S&P: Las Vegas home prices end eight-month losing streak

Las Vegas-area home prices rose for the first time in nine months in June, according to the widely-watched Standard & Poor’s Case-Shiller Home Price Indices released today.

Las Vegas prices rose 0.1 percent on a non-seasonally adjusted basis, which is the "headline'' basis used by S&P. But they were down 0.4 percent on a seasonally-adjusted basis, S&P said.

The non-seasonal increase compared to a decline of 0.9 percent in May.

Today’s numbers compare to a report by Las Vegas-based SalesTraq that found the median sales price of existing homes and condominiums locally was $105,000 in July, down about 1 percent from $106,000 in June.

The meager non-seasonal gain in June for Las Vegas couldn’t mask the still-depressed state of the Southern Nevada real estate market, with prices down 6 percent on a year-to-year basis. That compares to a decline nationwide of 5.9 percent.

However, even with unemployment in Las Vegas running at 14 percent and rock-bottom foreclosure sales still driving the Las Vegas residential real estate market, today’s report by Standard & Poor’s surprisingly showed Las Vegas is no longer the worst or even near the worst market among the 20 big U.S. markets tracked by S&P.

That distinction now belongs to Minneapolis, where prices in June were down 10.8 percent on a year-to-year basis.
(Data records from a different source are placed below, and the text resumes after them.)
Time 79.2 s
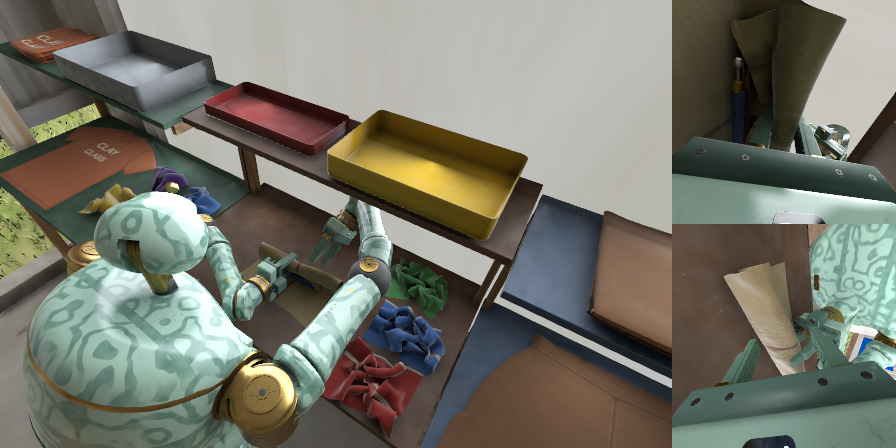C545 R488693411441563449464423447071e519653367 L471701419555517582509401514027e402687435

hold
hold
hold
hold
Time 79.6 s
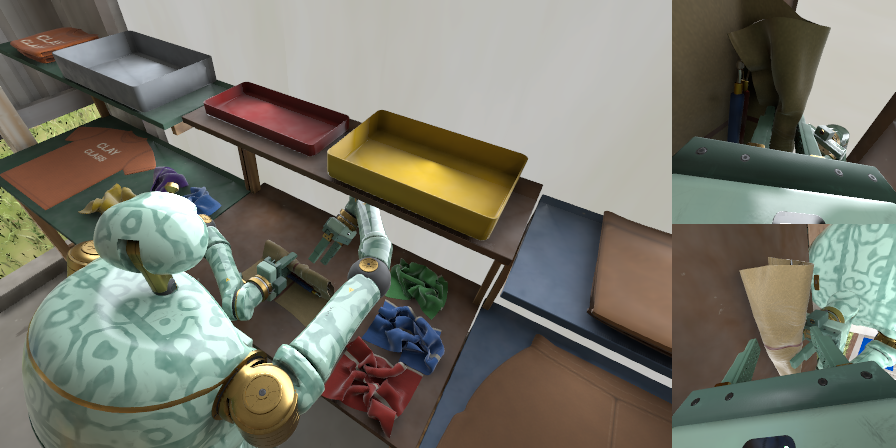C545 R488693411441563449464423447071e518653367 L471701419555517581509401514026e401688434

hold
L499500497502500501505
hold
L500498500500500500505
In addition, Chicago, Phoenix, Portland, Ore.; Seattle and Tampa also showed annual declines greater than Las Vegas.

Nationwide, Standard & Poor’s said, the report for June showed "mixed signals for recovery in home prices."

While eight markets it tracks bottomed out in 2009 and have since risen, five markets set new lows in the second quarter: Las Vegas, Miami, Phoenix, Tampa and Detroit.

"These shifts suggest that we are back to regional housing markets, rather than a national housing market where everything rose and fell together," David Blitzer, chairman of the Index Committee at S&P Indices, said in a statement.